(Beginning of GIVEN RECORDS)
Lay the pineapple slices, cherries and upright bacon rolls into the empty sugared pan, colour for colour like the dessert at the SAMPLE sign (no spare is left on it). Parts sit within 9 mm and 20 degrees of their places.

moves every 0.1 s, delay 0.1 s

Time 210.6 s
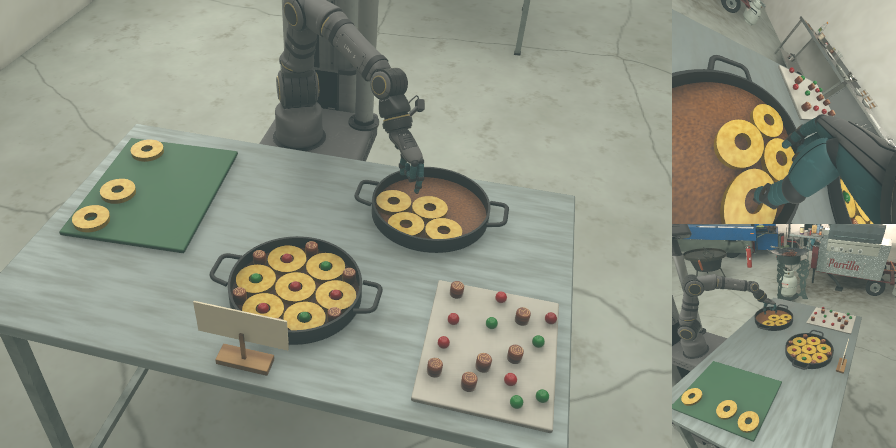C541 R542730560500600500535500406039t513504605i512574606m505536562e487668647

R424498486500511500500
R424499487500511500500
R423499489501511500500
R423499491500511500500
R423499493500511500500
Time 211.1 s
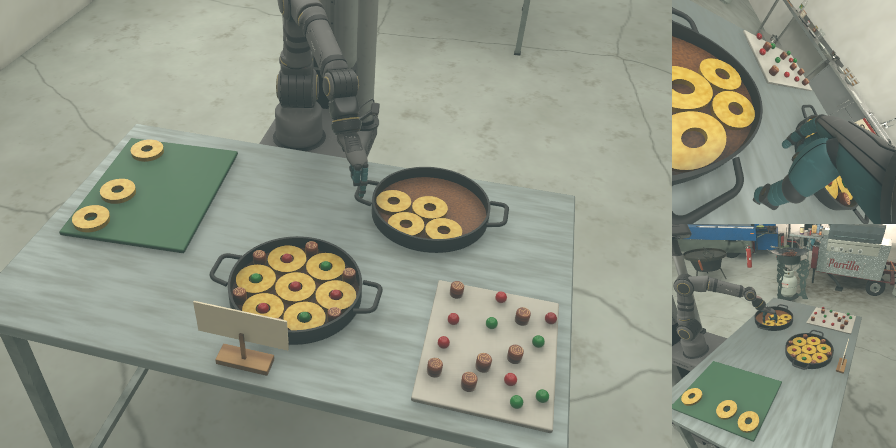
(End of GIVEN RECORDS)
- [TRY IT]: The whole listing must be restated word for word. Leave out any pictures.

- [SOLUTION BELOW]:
Lay the pineapple slices, cherries and upright bacon rolls into the empty sugared pan, colour for colour like the dessert at the SAMPLE sign (no spare is left on it). Parts sit within 9 mm and 20 degrees of their places.

moves every 0.1 s, delay 0.1 s

Time 210.6 s
C541 R542730560500600500535500406039t513504605i512574606m505536562e487668647

R424498486500511500500
R424499487500511500500
R423499489501511500500
R423499491500511500500
R423499493500511500500
Time 211.1 s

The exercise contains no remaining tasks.